Smith cautioned that constraining Hong Kong’s political and social freedoms would inevitably damage the city’s status as a global business hub, saying Beijing “can’t have it both ways.” In response, a spokesperson for the China foreign ministry commissioner’s office in Hong Kong said the US had been trying to infiltrate and subvert the city as part of a plan to contain China, and Smith’s farewell remarks were a symbol of the bankruptcy of its strategy. Hong Kong society has become more stable and united, and the city is moving toward greater prosperity, the spokesperson said.


In fact, the territory has been seeing a record exodus of residents, in part because of the change in the political environment but also because of the city’s strict Covid rules, which have hewed closely to Beijing’s pandemic policies. A third echo of the Zhengzhou incident concerns that issue. Hong Kong is bringing in a color-coded health system for home quarantine that matches the method used in the mainland. Authorities in Zhengzhou managed to circumvent an earlier protest by changing the health codes of protesters to red, which restricted their ability to move about freely. That was a violation of how the system is supposed to be used, and caused outrage on social media.


The Hong Kong government has insisted it will use the codes only for legitimate health purposes. Not everyone may be reassured. Under current regulations, groups of as many as 120 people are allowed in restaurants — but the limit for outdoor gatherings remains at four.

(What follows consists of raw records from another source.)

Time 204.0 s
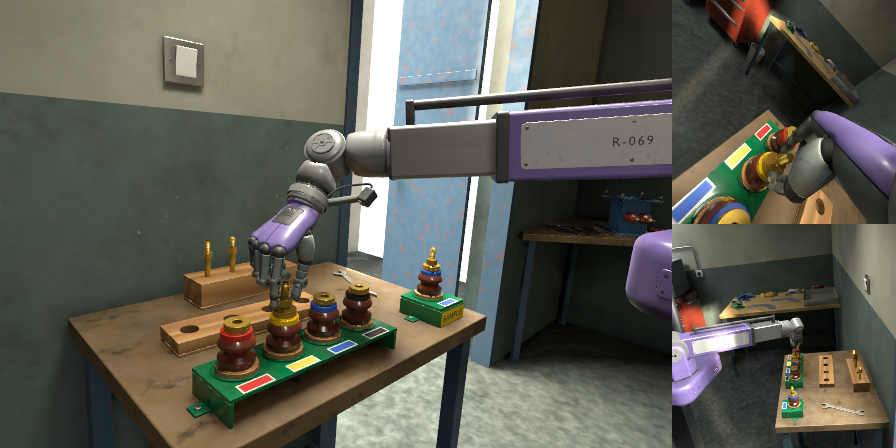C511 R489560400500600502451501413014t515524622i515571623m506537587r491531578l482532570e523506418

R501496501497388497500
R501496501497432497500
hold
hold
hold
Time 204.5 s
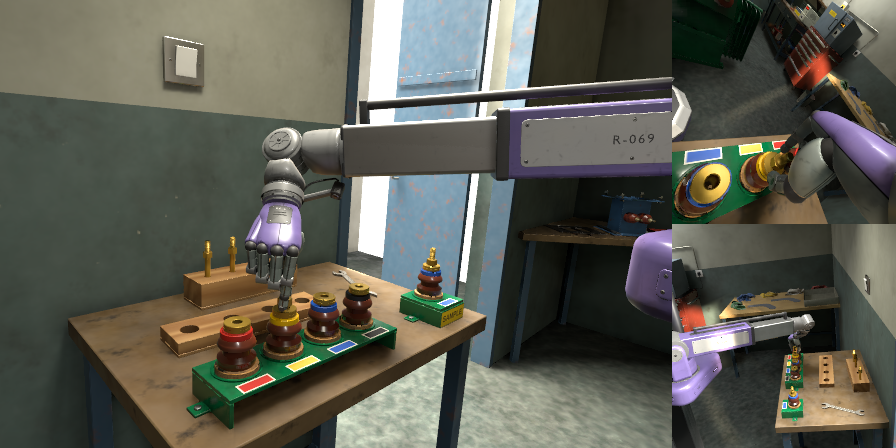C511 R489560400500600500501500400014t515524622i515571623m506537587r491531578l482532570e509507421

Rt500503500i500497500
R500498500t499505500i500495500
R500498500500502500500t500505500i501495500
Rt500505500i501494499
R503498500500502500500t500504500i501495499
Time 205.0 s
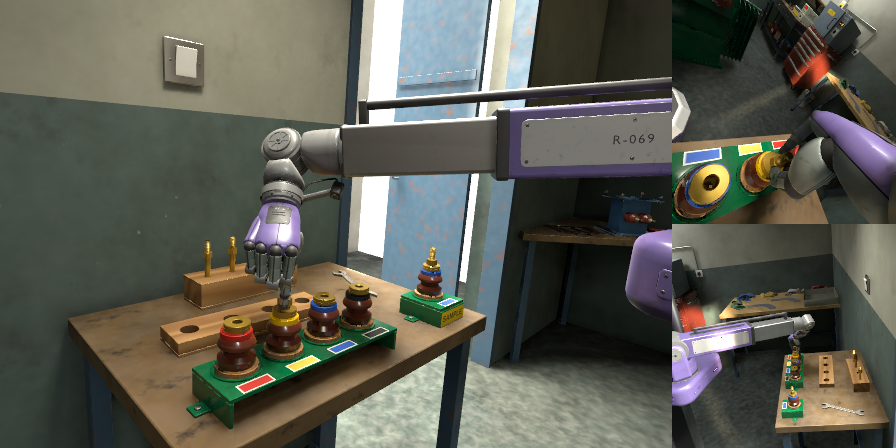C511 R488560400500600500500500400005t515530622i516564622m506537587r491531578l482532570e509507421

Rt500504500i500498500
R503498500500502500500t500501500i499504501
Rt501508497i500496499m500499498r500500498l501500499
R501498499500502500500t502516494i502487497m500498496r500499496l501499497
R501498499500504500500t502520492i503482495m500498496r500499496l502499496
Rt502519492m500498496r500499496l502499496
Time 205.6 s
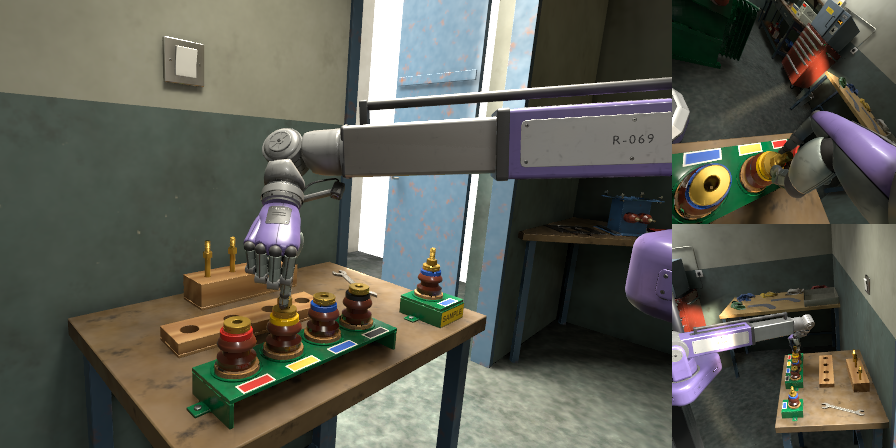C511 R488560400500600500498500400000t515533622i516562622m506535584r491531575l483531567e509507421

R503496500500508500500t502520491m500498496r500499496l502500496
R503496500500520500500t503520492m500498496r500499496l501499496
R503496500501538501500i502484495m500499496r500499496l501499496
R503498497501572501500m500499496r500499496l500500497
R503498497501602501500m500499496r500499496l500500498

It’s difficult not to see this as another tool of social control aimed at preventing dissent.


Hong Kong once promised those who came to the city, if not affluence then at least safety from the political campaigns, corruption and uneven exercise of state power that characterized the Communist Party’s rule in the mainland. Those days are receding ever further into the past.



This column does not necessarily reflect the opinion of the editorial board or Bloomberg LP and its owners.